This ``black box" design not only allows for the independent upgrade of Plush and Mace, but also gives us the ability to use a variety of overlay services and protocols provided by Mace since most use the same API (shown in Figure 1). We hope to eventually provide developers with the functionality required to select the overlay network protocol that is best suited to handle the communication needs of their application. It is important to realize that since Mace is a general purpose framework for designing distributed applications, its integration into Plush-M may introduce a slight overhead when compared to the simple tree that Plush provides, but we believe that this is a small price to pay for the improved scalability and fault tolerance.

**Figure 1:** Plush-M communication fabric interacting with a Mace overlay. The gray boxes show part of the API used by Plush-M to interact with Mace. The TCP Transport and Route Service is also provided by Mace.

Although the functionality provided by Mace allows developers to build a variety of overlay networks, we chose to integrate the RandTree protocol into Plush-M. There are several reasons why we chose RandTree instead of other tree-building protocols [14,12]. In particular, RandTree provides the following benefits:

Simple - RandTree's design is simple and efficient. Since it does not try to optimize for latency or bandwidth like many other overlay tree-building algorithms, the tree can be constructed quickly based on random decisions.
Adaptive - Since RandTree is based on the RanSub protocol, it is adaptive to changing network conditions, which is an important property to have when trying to achieve fault tolerance in potentially volatile conditions.
Mature - The Mace implementation of RandTree is stable and mature, and has been successfully used by many other developers in the past. This minimizes the possibility of bugs and design problems that might occur if we implemented a new protocol from scratch.

3 Design and Implementation of Plush-M

This section discusses the design and implementation of Plush-M, an extension of Plush that provides improved scalability and fault tolerance by using Mace's RandTree protocol as the underlying communication fabric. We start by describing the organization of the new tree topology, followed by a summary of the overlay construction and disconnection procedures. Lastly, we discuss the addition of a new auto-upgrade mechanism in Plush-M.

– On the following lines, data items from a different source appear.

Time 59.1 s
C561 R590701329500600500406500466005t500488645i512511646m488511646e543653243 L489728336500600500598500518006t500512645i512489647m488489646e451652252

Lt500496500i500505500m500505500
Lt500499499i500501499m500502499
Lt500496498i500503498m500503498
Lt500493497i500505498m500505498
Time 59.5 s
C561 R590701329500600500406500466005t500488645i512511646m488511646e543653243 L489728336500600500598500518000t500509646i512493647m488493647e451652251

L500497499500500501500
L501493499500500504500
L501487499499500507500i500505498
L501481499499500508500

3.1 Separating Control and Root Nodes

The original Plush design relies on communication via a star or basic tree topology, with the control node always being the center of the star or root of the tree. With the introduction of RandTree as a black box beneath the Plush communication subsystem, the root selection mechanism becomes hidden from Plush. The functionality of the control node, which includes listening for input from the developer and directing the flow of control in executions, must be separated from the root node. In fact, the control node in Plush-M is not even connected to the overlay. Instead, the control node maintains a direct TCP connection to the root of the tree, as shown in Figure 2. This complicates the design of Plush-M since additional functionality is needed to keep the control and root nodes informed of each other.

**Figure 2:** Separation of the control and root nodes in Plush-M. Plush-M uses RandTree to build its communication infrastructure. As part of the RandTree protocol, RanSub is used to deliver subsets of global state to all overlay participants. The RanSub links are shown using dotted lines, while the direct tree connections are shown using thick solid lines.

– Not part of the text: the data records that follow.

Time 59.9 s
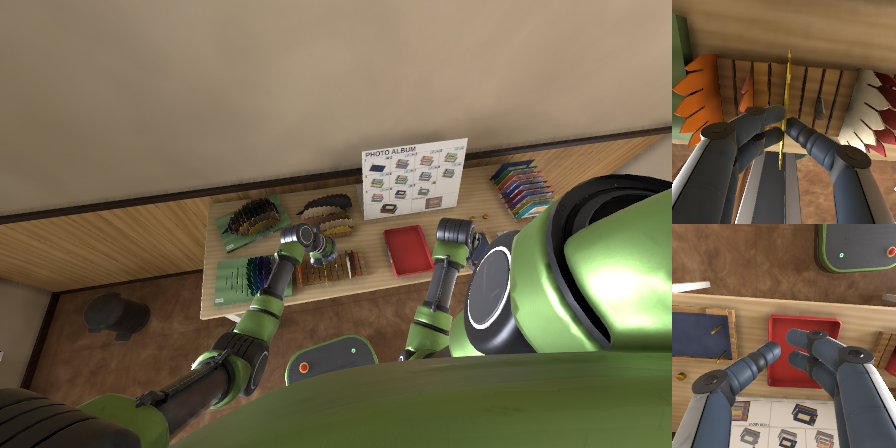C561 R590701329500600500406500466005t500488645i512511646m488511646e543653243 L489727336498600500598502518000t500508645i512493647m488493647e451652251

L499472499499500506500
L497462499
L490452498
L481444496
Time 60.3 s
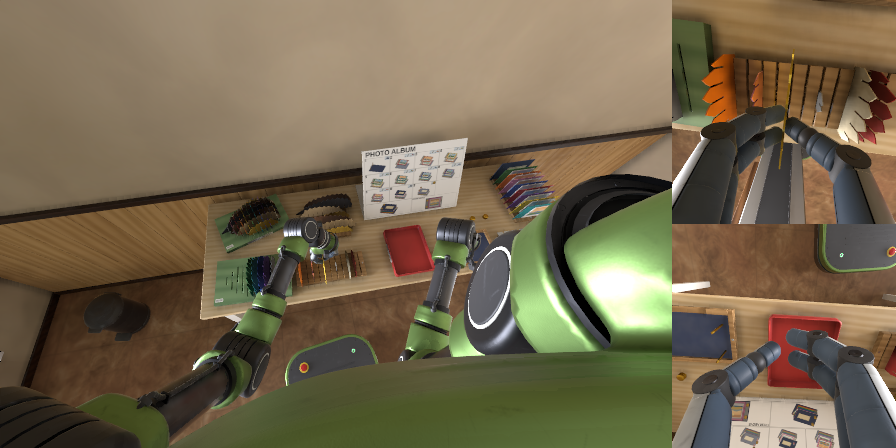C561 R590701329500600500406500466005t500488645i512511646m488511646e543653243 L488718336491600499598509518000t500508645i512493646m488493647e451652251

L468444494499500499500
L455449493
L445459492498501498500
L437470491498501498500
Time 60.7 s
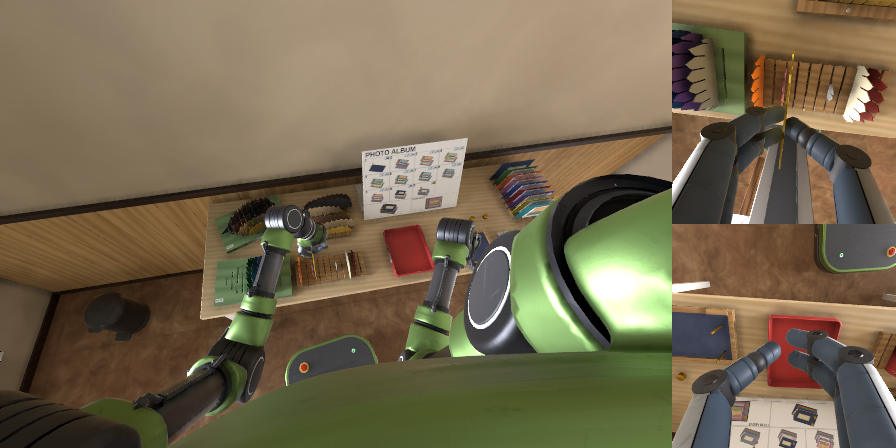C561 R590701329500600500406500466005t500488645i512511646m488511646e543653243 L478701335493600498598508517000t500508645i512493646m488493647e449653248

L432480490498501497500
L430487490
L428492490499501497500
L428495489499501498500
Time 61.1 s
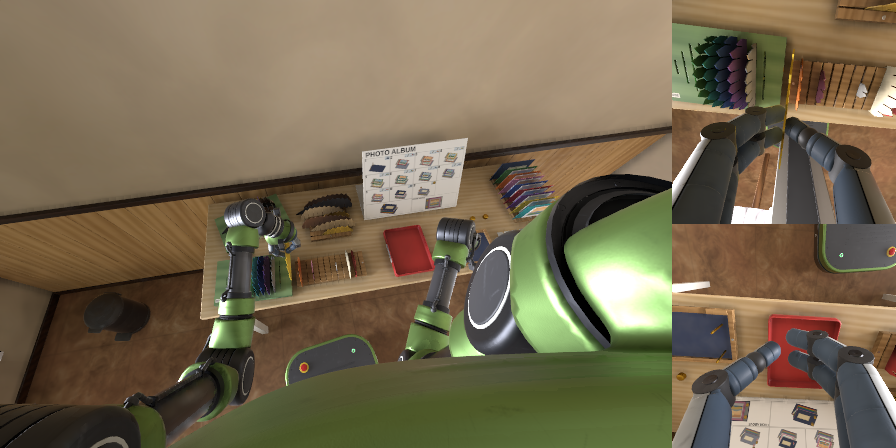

The application developer designates the identity of the control node when Plush-M is started. Typically this node is chosen to be the developer's desktop computer. When managing an application using the original design of Plush, the control node establishes a connection to the required number of computers and invites them to participate in the execution of the application. Since the root of the tree is no longer the same computer as the control node, this process is a bit more complex in Plush-M. First, the control node randomly selects a root node and sends it an invitation. Once the control node connects to the newly chosen root, the controller sends all subsequent invitations that it creates on to the root node for forwarding. The process of extending an invitation involves first verifying the liveness of the invited node, and then starting the Plush-M client process on it. For large-scale clusters, the number of outstanding invitations can grow quite large. Thus, in order to reduce the load at the root, the controller limits the number of outstanding invitations to a predetermined maximum value.

Through the lifetime of the application, different participant nodes may join and leave the overlay. The root of the tree can also change in Plush-M, which is something that never occurred in the original design of Plush. When changes to the overlay occur, Plush-M receives upcalls from Mace. If the root of the tree changes, Mace notifies the old root node (via an upcall) that it is no longer the root. The old root must make sure the new root knows the identity of the control node. Thus the old root then sends a SETCTRL message through the overlay to the new root using a multicast ''collect call'' provided by Mace. The collect call ensures that the message is successfully delivered to the new root of the overlay. Upon receiving a SETCTRL message, the newly elected root node must inform the control node of its identity. To accomplish this, the new root sends a SETROOT message to the control node. When the control node receives the SETROOT message, it updates its state with the new root's identity, initiates a connection to the new root, and closes its connection to the former root.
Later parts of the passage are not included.